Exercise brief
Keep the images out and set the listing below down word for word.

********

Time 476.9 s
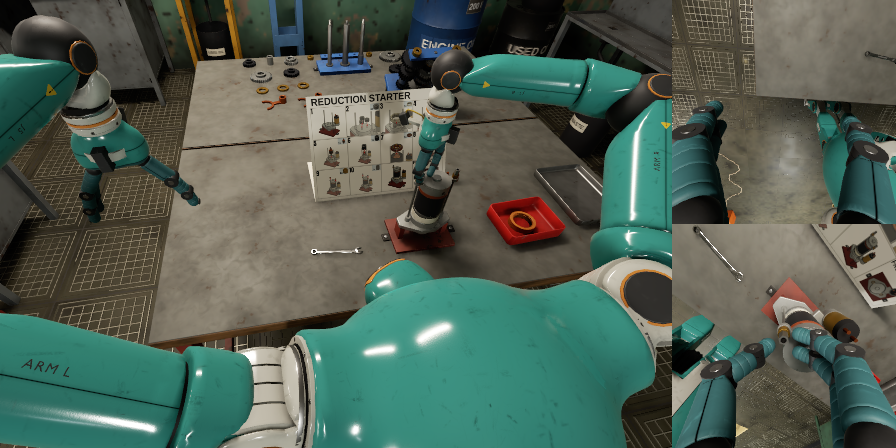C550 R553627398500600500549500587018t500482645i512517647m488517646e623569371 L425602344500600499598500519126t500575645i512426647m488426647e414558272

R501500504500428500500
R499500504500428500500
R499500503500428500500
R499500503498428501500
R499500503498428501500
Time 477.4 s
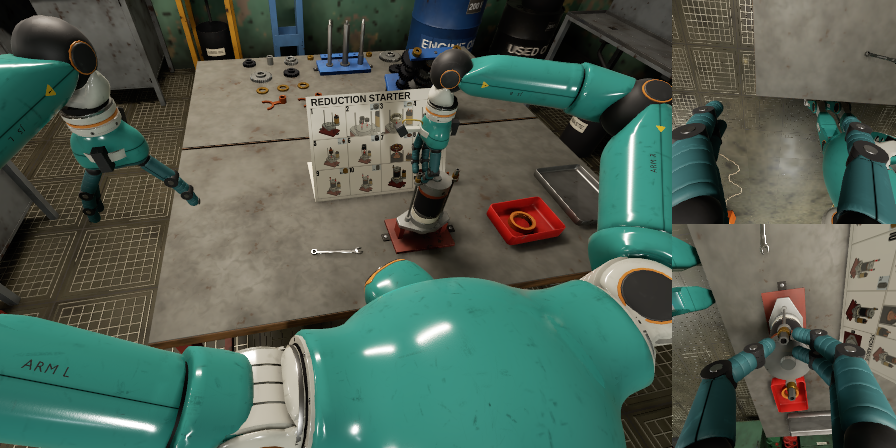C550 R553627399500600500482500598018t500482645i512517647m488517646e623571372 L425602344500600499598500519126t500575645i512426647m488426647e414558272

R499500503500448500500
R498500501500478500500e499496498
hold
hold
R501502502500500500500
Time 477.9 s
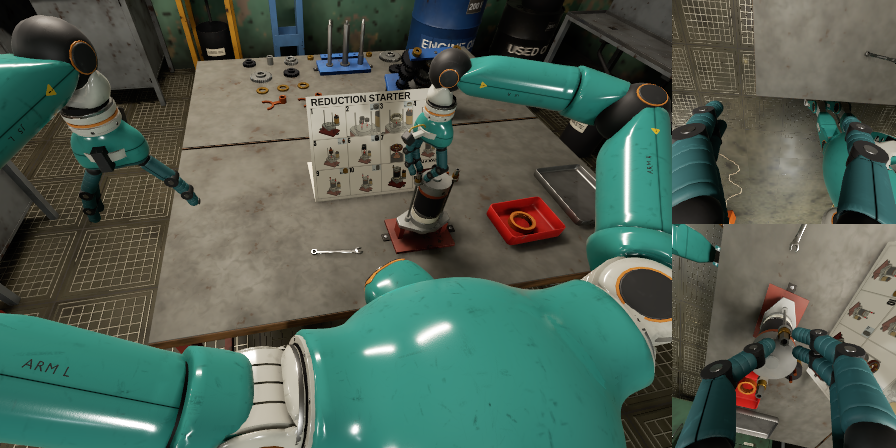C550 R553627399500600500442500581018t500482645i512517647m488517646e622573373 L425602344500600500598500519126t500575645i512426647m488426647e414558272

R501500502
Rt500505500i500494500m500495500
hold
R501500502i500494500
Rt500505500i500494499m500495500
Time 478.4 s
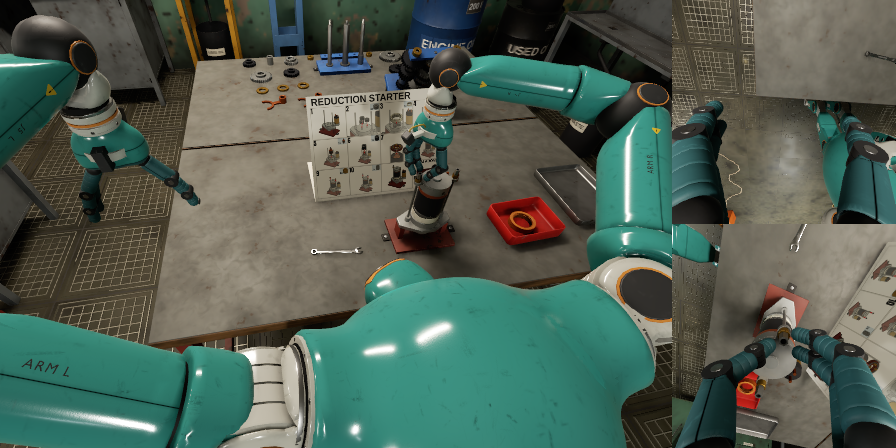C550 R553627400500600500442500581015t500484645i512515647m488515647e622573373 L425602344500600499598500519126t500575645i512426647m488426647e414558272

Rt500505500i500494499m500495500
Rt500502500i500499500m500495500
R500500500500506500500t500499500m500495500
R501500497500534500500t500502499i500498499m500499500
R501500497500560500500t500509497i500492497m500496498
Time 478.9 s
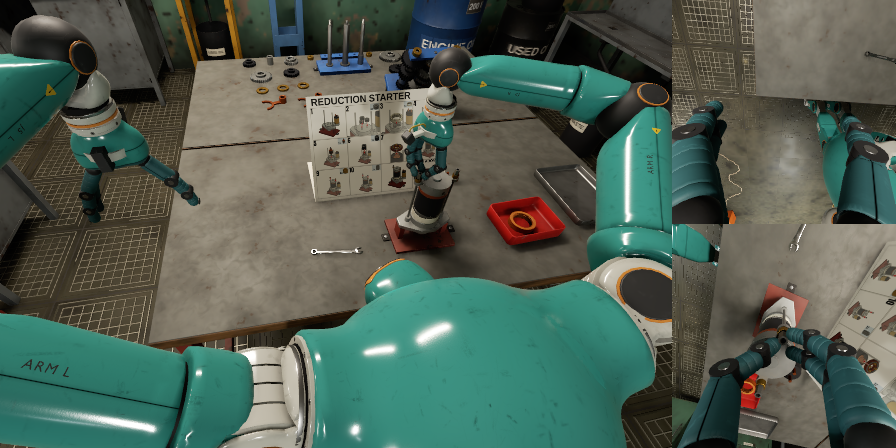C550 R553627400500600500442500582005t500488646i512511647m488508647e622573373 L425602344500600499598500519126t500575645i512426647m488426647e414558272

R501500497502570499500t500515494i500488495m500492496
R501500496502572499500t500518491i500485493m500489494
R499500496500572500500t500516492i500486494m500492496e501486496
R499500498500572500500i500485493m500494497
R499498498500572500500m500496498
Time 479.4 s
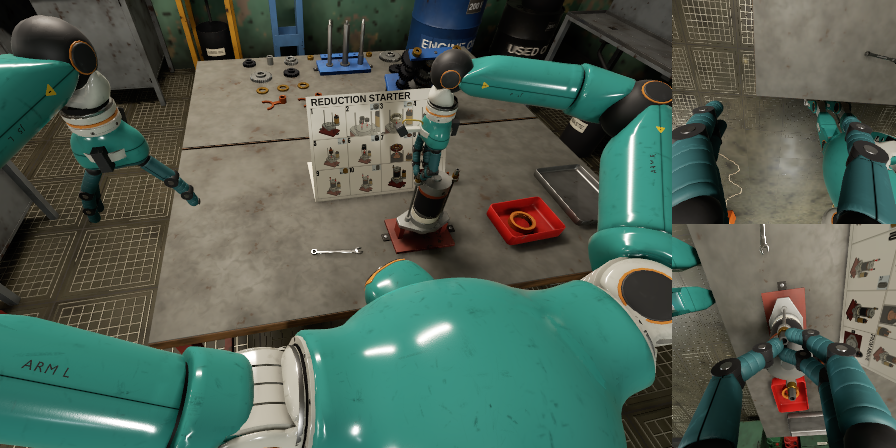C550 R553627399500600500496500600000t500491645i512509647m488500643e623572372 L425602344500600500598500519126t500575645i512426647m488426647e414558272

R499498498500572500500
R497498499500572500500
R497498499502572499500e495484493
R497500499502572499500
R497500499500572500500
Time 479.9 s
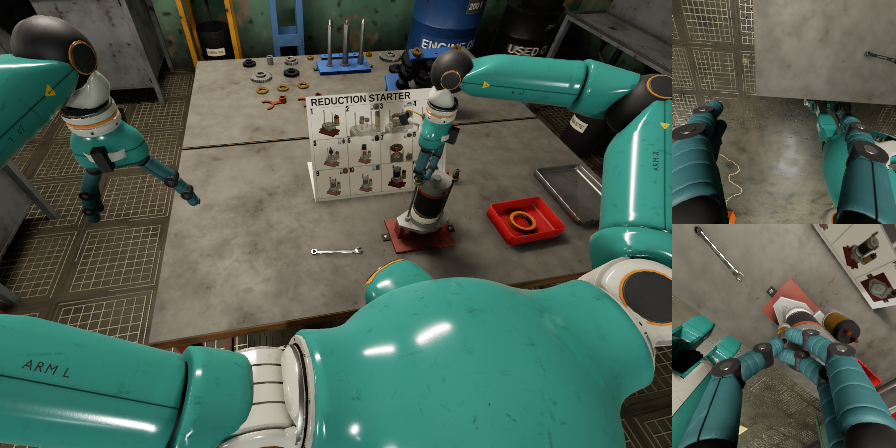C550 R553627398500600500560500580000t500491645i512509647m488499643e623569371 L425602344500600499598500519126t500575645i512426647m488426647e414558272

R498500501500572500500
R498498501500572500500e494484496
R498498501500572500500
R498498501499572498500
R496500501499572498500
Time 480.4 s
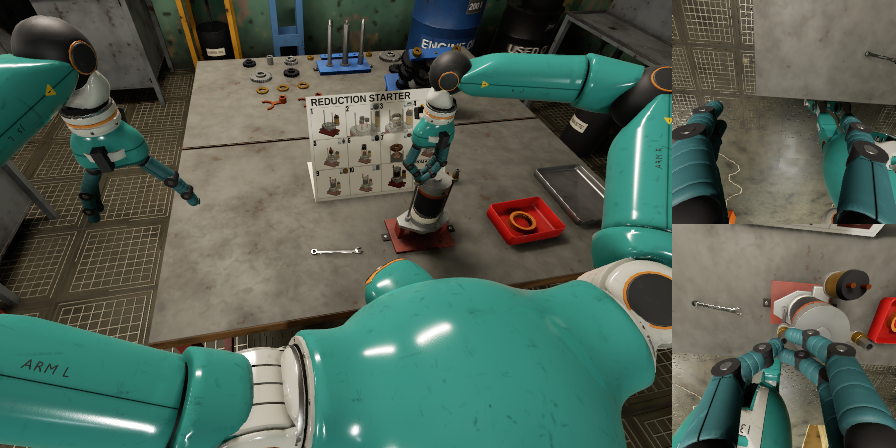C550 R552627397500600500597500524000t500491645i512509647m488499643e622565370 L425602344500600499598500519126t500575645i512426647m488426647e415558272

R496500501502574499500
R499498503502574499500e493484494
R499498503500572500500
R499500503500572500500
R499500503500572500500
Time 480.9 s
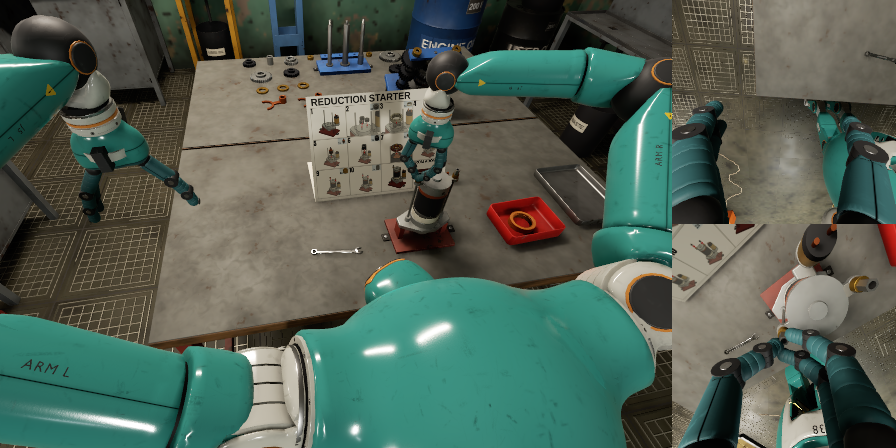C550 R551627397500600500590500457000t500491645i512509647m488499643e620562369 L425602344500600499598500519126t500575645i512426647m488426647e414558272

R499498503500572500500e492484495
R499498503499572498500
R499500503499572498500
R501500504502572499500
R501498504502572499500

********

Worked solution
Time 476.9 s
C550 R553627398500600500549500587018t500482645i512517647m488517646e623569371 L425602344500600499598500519126t500575645i512426647m488426647e414558272

R501500504500428500500
R499500504500428500500
R499500503500428500500
R499500503498428501500
R499500503498428501500
Time 477.4 s
C550 R553627399500600500482500598018t500482645i512517647m488517646e623571372 L425602344500600499598500519126t500575645i512426647m488426647e414558272

R499500503500448500500
R498500501500478500500e499496498
hold
hold
R501502502500500500500
Time 477.9 s
C550 R553627399500600500442500581018t500482645i512517647m488517646e622573373 L425602344500600500598500519126t500575645i512426647m488426647e414558272

R501500502
Rt500505500i500494500m500495500
hold
R501500502i500494500
Rt500505500i500494499m500495500
Time 478.4 s
C550 R553627400500600500442500581015t500484645i512515647m488515647e622573373 L425602344500600499598500519126t500575645i512426647m488426647e414558272

Rt500505500i500494499m500495500
Rt500502500i500499500m500495500
R500500500500506500500t500499500m500495500
R501500497500534500500t500502499i500498499m500499500
R501500497500560500500t500509497i500492497m500496498
Time 478.9 s
C550 R553627400500600500442500582005t500488646i512511647m488508647e622573373 L425602344500600499598500519126t500575645i512426647m488426647e414558272

R501500497502570499500t500515494i500488495m500492496
R501500496502572499500t500518491i500485493m500489494
R499500496500572500500t500516492i500486494m500492496e501486496
R499500498500572500500i500485493m500494497
R499498498500572500500m500496498
Time 479.4 s
C550 R553627399500600500496500600000t500491645i512509647m488500643e623572372 L425602344500600500598500519126t500575645i512426647m488426647e414558272

R499498498500572500500
R497498499500572500500
R497498499502572499500e495484493
R497500499502572499500
R497500499500572500500
Time 479.9 s
C550 R553627398500600500560500580000t500491645i512509647m488499643e623569371 L425602344500600499598500519126t500575645i512426647m488426647e414558272

R498500501500572500500
R498498501500572500500e494484496
R498498501500572500500
R498498501499572498500
R496500501499572498500
Time 480.4 s
C550 R552627397500600500597500524000t500491645i512509647m488499643e622565370 L425602344500600499598500519126t500575645i512426647m488426647e415558272

R496500501502574499500
R499498503502574499500e493484494
R499498503500572500500
R499500503500572500500
R499500503500572500500
Time 480.9 s
C550 R551627397500600500590500457000t500491645i512509647m488499643e620562369 L425602344500600499598500519126t500575645i512426647m488426647e414558272

R499498503500572500500e492484495
R499498503499572498500
R499500503499572498500
R501500504502572499500
R501498504502572499500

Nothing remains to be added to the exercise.